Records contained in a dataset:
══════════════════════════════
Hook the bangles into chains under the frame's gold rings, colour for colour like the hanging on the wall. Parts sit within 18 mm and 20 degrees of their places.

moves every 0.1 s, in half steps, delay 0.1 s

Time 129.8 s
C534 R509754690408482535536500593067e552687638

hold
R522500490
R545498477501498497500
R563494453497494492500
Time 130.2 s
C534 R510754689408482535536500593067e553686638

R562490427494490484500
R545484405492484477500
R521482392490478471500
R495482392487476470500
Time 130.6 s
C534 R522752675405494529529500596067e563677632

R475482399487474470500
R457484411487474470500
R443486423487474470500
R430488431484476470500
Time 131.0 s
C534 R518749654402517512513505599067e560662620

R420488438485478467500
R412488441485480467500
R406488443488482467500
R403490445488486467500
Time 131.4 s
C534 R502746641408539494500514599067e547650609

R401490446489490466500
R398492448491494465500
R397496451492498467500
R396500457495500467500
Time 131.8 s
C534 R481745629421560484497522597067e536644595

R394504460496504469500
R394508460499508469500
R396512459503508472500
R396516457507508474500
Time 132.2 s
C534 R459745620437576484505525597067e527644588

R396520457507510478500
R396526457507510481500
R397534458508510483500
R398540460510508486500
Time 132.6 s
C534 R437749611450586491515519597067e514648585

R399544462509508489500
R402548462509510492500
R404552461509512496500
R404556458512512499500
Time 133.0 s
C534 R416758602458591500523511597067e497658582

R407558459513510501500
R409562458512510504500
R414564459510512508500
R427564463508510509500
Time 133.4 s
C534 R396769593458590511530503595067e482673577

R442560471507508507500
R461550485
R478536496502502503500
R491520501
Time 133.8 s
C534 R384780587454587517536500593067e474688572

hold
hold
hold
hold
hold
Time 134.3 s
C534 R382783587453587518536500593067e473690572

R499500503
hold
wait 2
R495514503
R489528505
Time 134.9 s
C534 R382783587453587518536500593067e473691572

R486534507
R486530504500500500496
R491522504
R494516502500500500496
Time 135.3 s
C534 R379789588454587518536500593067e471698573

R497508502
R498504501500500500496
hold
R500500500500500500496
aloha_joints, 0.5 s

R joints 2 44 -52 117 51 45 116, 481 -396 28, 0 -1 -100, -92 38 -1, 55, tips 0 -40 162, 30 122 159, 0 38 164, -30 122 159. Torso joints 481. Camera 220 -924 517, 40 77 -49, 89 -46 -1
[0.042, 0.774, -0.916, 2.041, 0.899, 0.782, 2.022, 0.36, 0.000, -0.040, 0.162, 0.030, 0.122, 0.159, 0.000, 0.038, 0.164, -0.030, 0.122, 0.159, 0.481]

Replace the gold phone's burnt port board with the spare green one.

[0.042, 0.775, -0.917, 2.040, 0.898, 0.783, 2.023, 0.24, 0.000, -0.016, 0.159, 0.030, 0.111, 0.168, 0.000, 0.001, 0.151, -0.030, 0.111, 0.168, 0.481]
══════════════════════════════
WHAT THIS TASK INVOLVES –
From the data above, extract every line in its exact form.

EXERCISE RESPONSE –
Hook the bangles into chains under the frame's gold rings, colour for colour like the hanging on the wall. Parts sit within 18 mm and 20 degrees of their places.

moves every 0.1 s, in half steps, delay 0.1 s

Time 129.8 s
C534 R509754690408482535536500593067e552687638

hold
R522500490
R545498477501498497500
R563494453497494492500
Time 130.2 s
C534 R510754689408482535536500593067e553686638

R562490427494490484500
R545484405492484477500
R521482392490478471500
R495482392487476470500
Time 130.6 s
C534 R522752675405494529529500596067e563677632

R475482399487474470500
R457484411487474470500
R443486423487474470500
R430488431484476470500
Time 131.0 s
C534 R518749654402517512513505599067e560662620

R420488438485478467500
R412488441485480467500
R406488443488482467500
R403490445488486467500
Time 131.4 s
C534 R502746641408539494500514599067e547650609

R401490446489490466500
R398492448491494465500
R397496451492498467500
R396500457495500467500
Time 131.8 s
C534 R481745629421560484497522597067e536644595

R394504460496504469500
R394508460499508469500
R396512459503508472500
R396516457507508474500
Time 132.2 s
C534 R459745620437576484505525597067e527644588

R396520457507510478500
R396526457507510481500
R397534458508510483500
R398540460510508486500
Time 132.6 s
C534 R437749611450586491515519597067e514648585

R399544462509508489500
R402548462509510492500
R404552461509512496500
R404556458512512499500
Time 133.0 s
C534 R416758602458591500523511597067e497658582

R407558459513510501500
R409562458512510504500
R414564459510512508500
R427564463508510509500
Time 133.4 s
C534 R396769593458590511530503595067e482673577

R442560471507508507500
R461550485
R478536496502502503500
R491520501
Time 133.8 s
C534 R384780587454587517536500593067e474688572

hold
hold
hold
hold
hold
Time 134.3 s
C534 R382783587453587518536500593067e473690572

R499500503
hold
wait 2
R495514503
R489528505
Time 134.9 s
C534 R382783587453587518536500593067e473691572

R486534507
R486530504500500500496
R491522504
R494516502500500500496
Time 135.3 s
C534 R379789588454587518536500593067e471698573

R497508502
R498504501500500500496
hold
R500500500500500500496
aloha_joints, 0.5 s

R joints 2 44 -52 117 51 45 116, 481 -396 28, 0 -1 -100, -92 38 -1, 55, tips 0 -40 162, 30 122 159, 0 38 164, -30 122 159. Torso joints 481. Camera 220 -924 517, 40 77 -49, 89 -46 -1
[0.042, 0.774, -0.916, 2.041, 0.899, 0.782, 2.022, 0.36, 0.000, -0.040, 0.162, 0.030, 0.122, 0.159, 0.000, 0.038, 0.164, -0.030, 0.122, 0.159, 0.481]

Replace the gold phone's burnt port board with the spare green one.

[0.042, 0.775, -0.917, 2.040, 0.898, 0.783, 2.023, 0.24, 0.000, -0.016, 0.159, 0.030, 0.111, 0.168, 0.000, 0.001, 0.151, -0.030, 0.111, 0.168, 0.481]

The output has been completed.